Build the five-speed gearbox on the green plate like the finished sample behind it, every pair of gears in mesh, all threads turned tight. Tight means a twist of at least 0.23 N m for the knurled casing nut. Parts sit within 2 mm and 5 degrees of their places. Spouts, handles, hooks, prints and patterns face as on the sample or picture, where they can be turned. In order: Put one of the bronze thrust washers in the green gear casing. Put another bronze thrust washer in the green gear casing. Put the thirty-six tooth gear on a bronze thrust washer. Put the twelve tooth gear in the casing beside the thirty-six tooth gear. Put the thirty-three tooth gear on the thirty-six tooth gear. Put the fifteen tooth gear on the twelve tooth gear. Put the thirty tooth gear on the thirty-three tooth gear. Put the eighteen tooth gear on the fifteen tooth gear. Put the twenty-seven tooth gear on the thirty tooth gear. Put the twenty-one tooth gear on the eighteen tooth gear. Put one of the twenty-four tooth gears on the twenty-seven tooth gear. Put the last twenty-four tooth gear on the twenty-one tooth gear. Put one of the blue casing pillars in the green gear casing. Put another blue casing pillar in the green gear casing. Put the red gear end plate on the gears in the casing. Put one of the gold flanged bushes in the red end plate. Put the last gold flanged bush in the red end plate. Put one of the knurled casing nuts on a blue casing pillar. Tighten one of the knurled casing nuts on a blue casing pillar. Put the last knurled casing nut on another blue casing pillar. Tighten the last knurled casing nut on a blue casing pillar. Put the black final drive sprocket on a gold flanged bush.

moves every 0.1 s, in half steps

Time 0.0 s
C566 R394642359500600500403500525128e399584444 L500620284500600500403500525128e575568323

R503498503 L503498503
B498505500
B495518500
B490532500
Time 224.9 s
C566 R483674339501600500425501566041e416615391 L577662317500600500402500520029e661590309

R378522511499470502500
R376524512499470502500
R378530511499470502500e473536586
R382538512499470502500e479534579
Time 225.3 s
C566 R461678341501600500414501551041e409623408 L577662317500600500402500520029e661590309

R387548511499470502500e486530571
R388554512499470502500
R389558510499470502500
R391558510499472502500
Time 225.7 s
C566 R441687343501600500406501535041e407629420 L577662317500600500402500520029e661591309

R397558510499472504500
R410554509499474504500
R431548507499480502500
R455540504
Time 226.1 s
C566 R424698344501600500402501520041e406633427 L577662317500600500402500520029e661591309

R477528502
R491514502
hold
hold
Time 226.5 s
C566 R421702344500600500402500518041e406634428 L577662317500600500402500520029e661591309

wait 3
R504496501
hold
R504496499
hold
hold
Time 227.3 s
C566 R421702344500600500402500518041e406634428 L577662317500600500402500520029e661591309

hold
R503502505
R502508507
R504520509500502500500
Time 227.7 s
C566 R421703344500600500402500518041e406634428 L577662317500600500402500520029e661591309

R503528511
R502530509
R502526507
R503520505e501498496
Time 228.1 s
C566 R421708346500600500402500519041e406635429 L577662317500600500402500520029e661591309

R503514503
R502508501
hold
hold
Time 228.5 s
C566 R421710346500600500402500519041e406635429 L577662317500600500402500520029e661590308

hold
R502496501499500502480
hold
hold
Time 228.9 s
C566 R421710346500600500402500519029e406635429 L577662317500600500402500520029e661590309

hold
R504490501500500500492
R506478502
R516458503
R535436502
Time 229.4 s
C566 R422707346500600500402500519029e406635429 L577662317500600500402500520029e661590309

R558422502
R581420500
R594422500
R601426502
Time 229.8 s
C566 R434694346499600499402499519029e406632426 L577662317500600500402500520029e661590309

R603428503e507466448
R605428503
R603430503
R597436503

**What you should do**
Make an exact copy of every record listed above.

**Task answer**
Build the five-speed gearbox on the green plate like the finished sample behind it, every pair of gears in mesh, all threads turned tight. Tight means a twist of at least 0.23 N m for the knurled casing nut. Parts sit within 2 mm and 5 degrees of their places. Spouts, handles, hooks, prints and patterns face as on the sample or picture, where they can be turned. In order: Put one of the bronze thrust washers in the green gear casing. Put another bronze thrust washer in the green gear casing. Put the thirty-six tooth gear on a bronze thrust washer. Put the twelve tooth gear in the casing beside the thirty-six tooth gear. Put the thirty-three tooth gear on the thirty-six tooth gear. Put the fifteen tooth gear on the twelve tooth gear. Put the thirty tooth gear on the thirty-three tooth gear. Put the eighteen tooth gear on the fifteen tooth gear. Put the twenty-seven tooth gear on the thirty tooth gear. Put the twenty-one tooth gear on the eighteen tooth gear. Put one of the twenty-four tooth gears on the twenty-seven tooth gear. Put the last twenty-four tooth gear on the twenty-one tooth gear. Put one of the blue casing pillars in the green gear casing. Put another blue casing pillar in the green gear casing. Put the red gear end plate on the gears in the casing. Put one of the gold flanged bushes in the red end plate. Put the last gold flanged bush in the red end plate. Put one of the knurled casing nuts on a blue casing pillar. Tighten one of the knurled casing nuts on a blue casing pillar. Put the last knurled casing nut on another blue casing pillar. Tighten the last knurled casing nut on a blue casing pillar. Put the black final drive sprocket on a gold flanged bush.

moves every 0.1 s, in half steps

Time 0.0 s
C566 R394642359500600500403500525128e399584444 L500620284500600500403500525128e575568323

R503498503 L503498503
B498505500
B495518500
B490532500
Time 224.9 s
C566 R483674339501600500425501566041e416615391 L577662317500600500402500520029e661590309

R378522511499470502500
R376524512499470502500
R378530511499470502500e473536586
R382538512499470502500e479534579
Time 225.3 s
C566 R461678341501600500414501551041e409623408 L577662317500600500402500520029e661590309

R387548511499470502500e486530571
R388554512499470502500
R389558510499470502500
R391558510499472502500
Time 225.7 s
C566 R441687343501600500406501535041e407629420 L577662317500600500402500520029e661591309

R397558510499472504500
R410554509499474504500
R431548507499480502500
R455540504
Time 226.1 s
C566 R424698344501600500402501520041e406633427 L577662317500600500402500520029e661591309

R477528502
R491514502
hold
hold
Time 226.5 s
C566 R421702344500600500402500518041e406634428 L577662317500600500402500520029e661591309

wait 3
R504496501
hold
R504496499
hold
hold
Time 227.3 s
C566 R421702344500600500402500518041e406634428 L577662317500600500402500520029e661591309

hold
R503502505
R502508507
R504520509500502500500
Time 227.7 s
C566 R421703344500600500402500518041e406634428 L577662317500600500402500520029e661591309

R503528511
R502530509
R502526507
R503520505e501498496
Time 228.1 s
C566 R421708346500600500402500519041e406635429 L577662317500600500402500520029e661591309

R503514503
R502508501
hold
hold
Time 228.5 s
C566 R421710346500600500402500519041e406635429 L577662317500600500402500520029e661590308

hold
R502496501499500502480
hold
hold
Time 228.9 s
C566 R421710346500600500402500519029e406635429 L577662317500600500402500520029e661590309

hold
R504490501500500500492
R506478502
R516458503
R535436502
Time 229.4 s
C566 R422707346500600500402500519029e406635429 L577662317500600500402500520029e661590309

R558422502
R581420500
R594422500
R601426502
Time 229.8 s
C566 R434694346499600499402499519029e406632426 L577662317500600500402500520029e661590309

R603428503e507466448
R605428503
R603430503
R597436503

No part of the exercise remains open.